Online Presence: 3-FA is primarily bought and sold through online vendors and marketplaces that specialize in research chemicals. These platforms offer a wide range of designer drugs, making them accessible to a global customer base.

Seller Diversity: Numerous sellers and vendors are involved in the trade of 3-FA, contributing to a competitive market. Buyers can choose from various sources, each offering different product quality and pricing.

Designer Drug Status: 3-FA falls into the category of designer drugs, meaning it is chemically engineered to mimic the effects of other controlled substances. This classification allows vendors to operate in a legal gray area, as regulations often lag behind the emergence of new compounds.

For Sale Worldwide: 3-FA is available for sale worldwide, though its legality varies significantly from one jurisdiction to another. Buyers should be aware of their local regulations regarding the purchase and possession of such substances.
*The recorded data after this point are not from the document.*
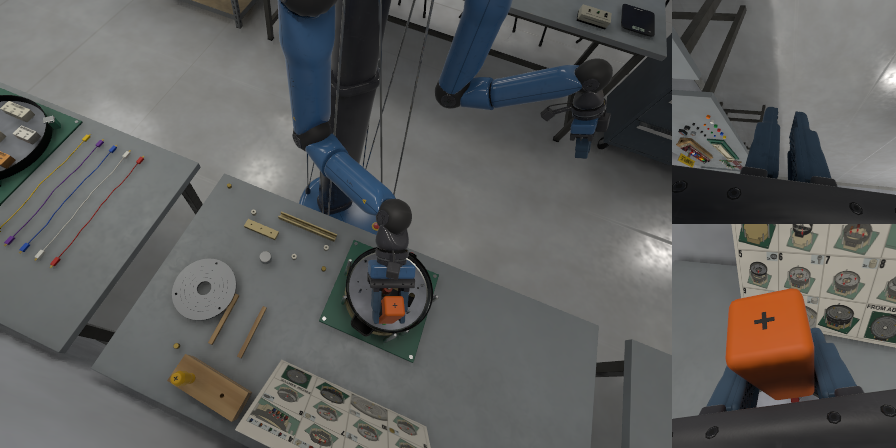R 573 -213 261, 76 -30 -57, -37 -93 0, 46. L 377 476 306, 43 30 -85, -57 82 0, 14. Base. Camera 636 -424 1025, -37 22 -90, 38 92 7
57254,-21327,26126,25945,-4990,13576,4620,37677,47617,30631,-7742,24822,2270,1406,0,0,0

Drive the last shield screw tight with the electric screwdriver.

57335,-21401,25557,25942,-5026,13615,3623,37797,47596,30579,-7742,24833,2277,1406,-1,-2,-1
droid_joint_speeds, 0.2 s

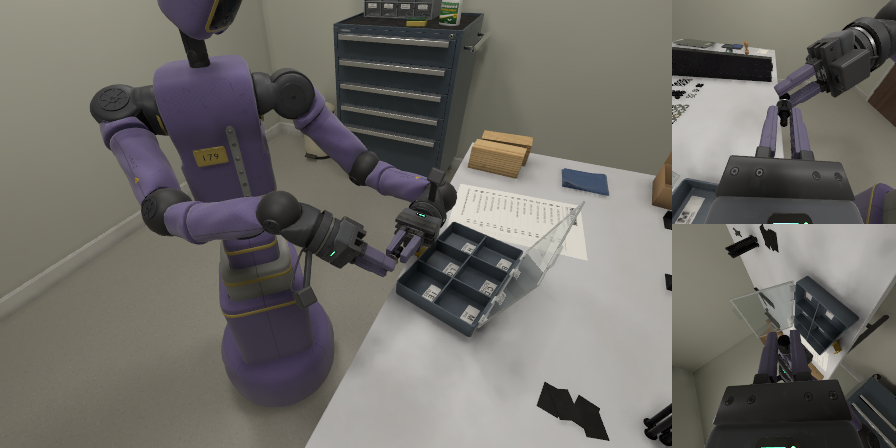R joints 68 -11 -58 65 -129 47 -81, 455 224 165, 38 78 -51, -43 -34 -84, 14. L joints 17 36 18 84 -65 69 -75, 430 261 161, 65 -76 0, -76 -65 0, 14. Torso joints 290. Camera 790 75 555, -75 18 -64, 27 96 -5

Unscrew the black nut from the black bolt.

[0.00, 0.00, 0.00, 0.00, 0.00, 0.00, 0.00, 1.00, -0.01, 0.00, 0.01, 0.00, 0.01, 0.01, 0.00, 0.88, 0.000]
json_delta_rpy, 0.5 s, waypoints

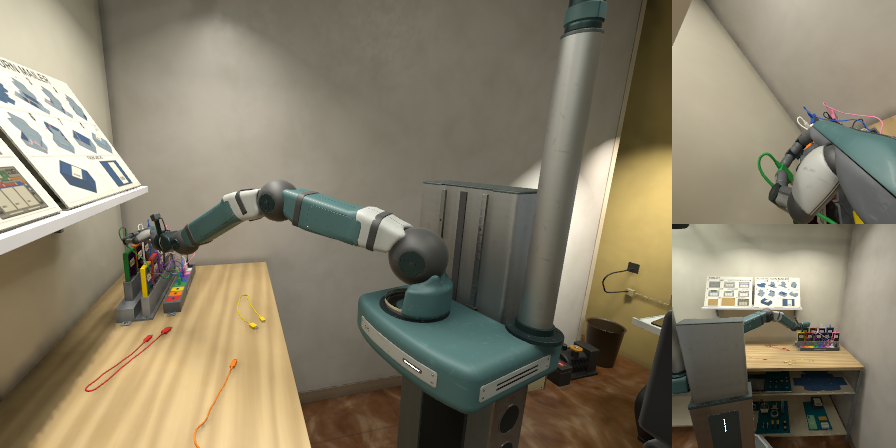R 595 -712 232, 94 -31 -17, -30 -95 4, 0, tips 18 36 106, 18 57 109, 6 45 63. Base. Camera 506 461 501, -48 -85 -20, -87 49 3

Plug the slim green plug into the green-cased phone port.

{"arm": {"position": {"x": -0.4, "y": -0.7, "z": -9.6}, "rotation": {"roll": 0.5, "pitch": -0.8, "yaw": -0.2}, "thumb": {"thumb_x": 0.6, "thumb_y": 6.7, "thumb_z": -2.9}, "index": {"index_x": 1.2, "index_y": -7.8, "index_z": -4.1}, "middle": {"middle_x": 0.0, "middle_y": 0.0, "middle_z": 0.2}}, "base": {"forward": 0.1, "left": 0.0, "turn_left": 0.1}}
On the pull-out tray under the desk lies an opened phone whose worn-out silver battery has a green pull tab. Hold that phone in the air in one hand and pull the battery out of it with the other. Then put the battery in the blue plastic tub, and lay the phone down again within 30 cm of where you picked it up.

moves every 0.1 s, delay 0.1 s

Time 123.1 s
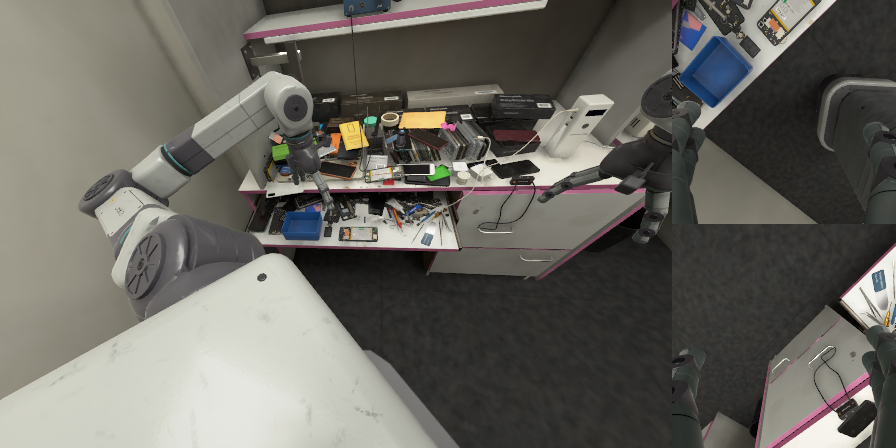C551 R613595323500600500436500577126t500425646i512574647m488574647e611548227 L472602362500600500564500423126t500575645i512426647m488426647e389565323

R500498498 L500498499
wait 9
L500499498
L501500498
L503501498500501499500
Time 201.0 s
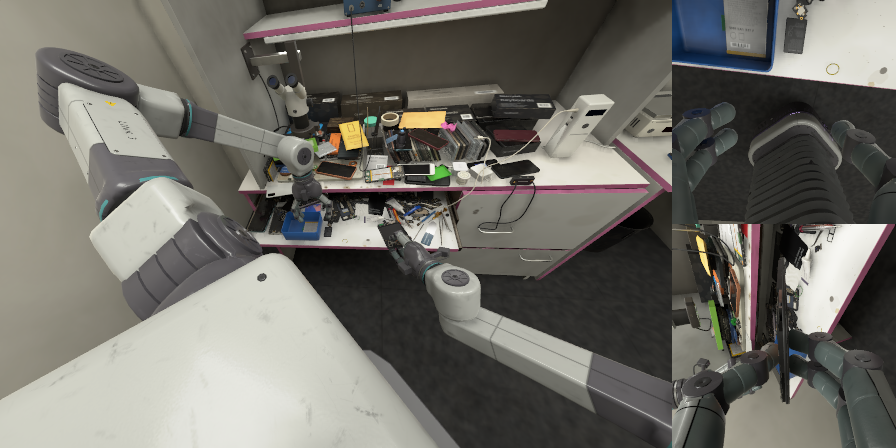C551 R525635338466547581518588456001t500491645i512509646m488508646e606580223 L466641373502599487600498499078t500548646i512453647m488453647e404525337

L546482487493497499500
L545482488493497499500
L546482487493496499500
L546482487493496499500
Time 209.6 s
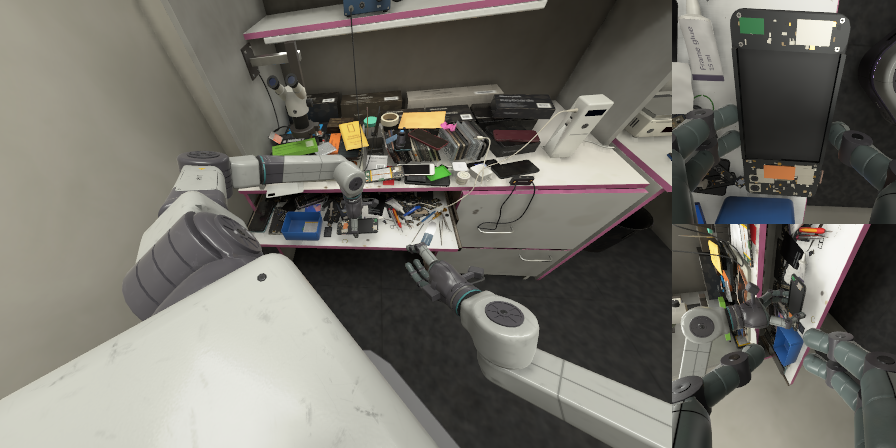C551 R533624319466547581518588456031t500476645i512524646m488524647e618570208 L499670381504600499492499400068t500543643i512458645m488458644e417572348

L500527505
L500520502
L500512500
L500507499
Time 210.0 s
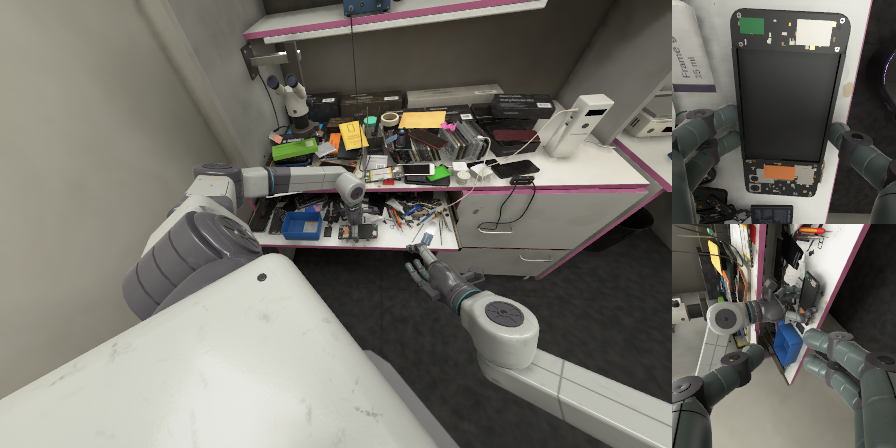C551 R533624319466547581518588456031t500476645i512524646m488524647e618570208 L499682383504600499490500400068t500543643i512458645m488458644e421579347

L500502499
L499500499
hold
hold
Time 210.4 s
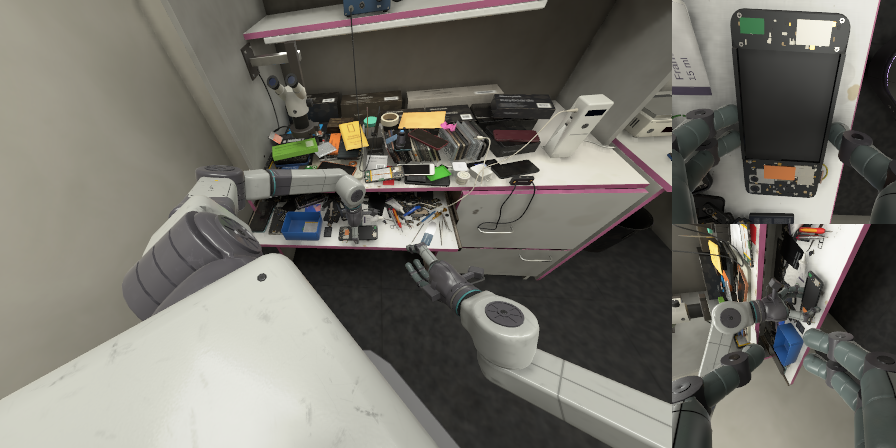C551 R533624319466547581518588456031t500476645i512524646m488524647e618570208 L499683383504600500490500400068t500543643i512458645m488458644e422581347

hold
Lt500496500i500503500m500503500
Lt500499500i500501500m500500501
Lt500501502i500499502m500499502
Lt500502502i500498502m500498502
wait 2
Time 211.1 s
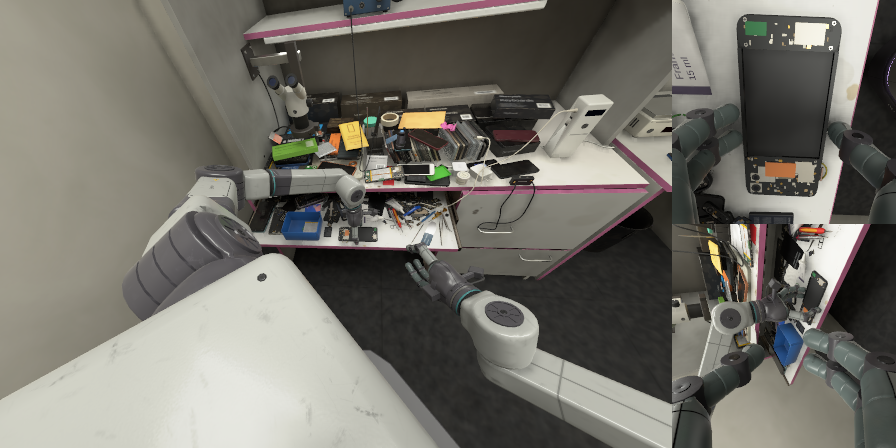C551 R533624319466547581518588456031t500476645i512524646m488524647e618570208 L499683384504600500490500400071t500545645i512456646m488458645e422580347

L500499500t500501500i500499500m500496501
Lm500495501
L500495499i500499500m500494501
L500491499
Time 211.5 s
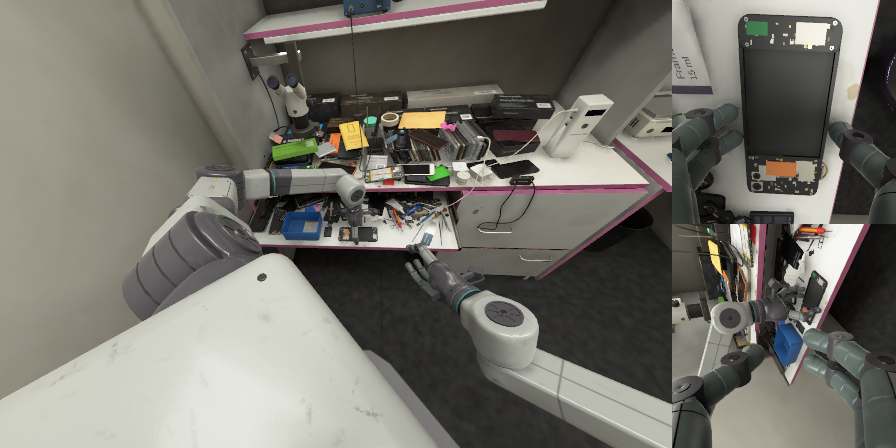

Market Fluctuations: The market for research chemicals like 3-FA is subject to rapid changes due to legal crackdowns and shifts in consumer preferences. Sellers may frequently alter their product offerings to adapt to evolving regulations.

Summary

3-Fluoroamphetamine (3-FA) is a synthetic amphetamine derivative, incorporating a fluorine substitution on the amphetamine ring structure. This compound is renowned for its potent classical stimulant properties, often being described as nearly as powerful as methamphetamine[^1^]. It belongs to a family of designer amphetamines that feature fluorine substitutions, including 2-FA, 2-FMA, 3-FEA, and 4-FA. These compounds are notable for their ability to induce euphoria and stimulation, gaining popularity as research chemical alternatives to traditional street stimulants.
It’s important to note that 3-FA is seldom encountered in street drug markets, with limited availability. Instead, it occasionally appears within the grey market as a research chemical, primarily distributed through online vendors. This little street presence, coupled with its classification as a research chemical, places it in a unique and evolving niche within the broader stimulant landscape. Researchers and individuals interested in these substances should exercise caution and stay informed about changing legal and safety considerations.

Identifiers

IUPAC name
CAS Number	1626-71-7
PubChem CID	121501
ChemSpider	108417
UNII	4KKW6IBP5X
CompTox Dashboard (EPA)	DTXSID40936718
Chemical and physical data
Formula	C9H12FN
Molar mass	153.200 g·mol−1

Chemistry

3-Fluoroamphetamine, often referred to as 3-FA, belongs to the amphetamine class of synthetic molecules. Amphetamines share a standard phenethylamine structure, characterized by a phenyl ring linked to an amino (NH2) group through an ethyl chain, and typically, they possess an additional methyl substitution at the Rα position (meaning they are alpha-methylated phenethylamines). Notably, 3-FA lacks the methyl group attached to the terminal amine RN of the amphetamine core, making it structurally and functionally akin to amphetamine itself. In essence, 3-FA can be regarded as the 3-fluorinated counterpart of amphetamine.

Pharmacology

While formal research on 3-FA has not reached the same depth as traditional amphetamines, it’s reasonable to hypothesize that, like other substituted amphetamines with similar structural modifications (with the notable exception of 4-FA), it likely primarily functions as a dopamine and norepinephrine-releasing agent. Additionally, it may exhibit moderate selectivity for serotonin. This means that 3-FA is likely to enhance the levels of dopamine and norepinephrine neurotransmitters within the brain. It achieves this by binding to and partially obstructing the transporter proteins responsible for clearing and reuptaking these molecules from the synaptic cleft, where they are released during neural signaling. Consequently, dopamine and norepinephrine can accumulate in the brain to levels beyond what the body naturally produces. This accumulation is known to have stimulating, motivating, and euphoric effects in humans.

Subjective effects

3-FA is acknowledged as a potent and multifaceted stimulant, distinguishing itself from other substances in its class, such as 4-FA, by offering mild entactogenic qualities. However, it needs to exhibit the productivity and focus-enhancing attributes commonly associated with 2-FA or 2-FMA, which has somewhat limited its appeal.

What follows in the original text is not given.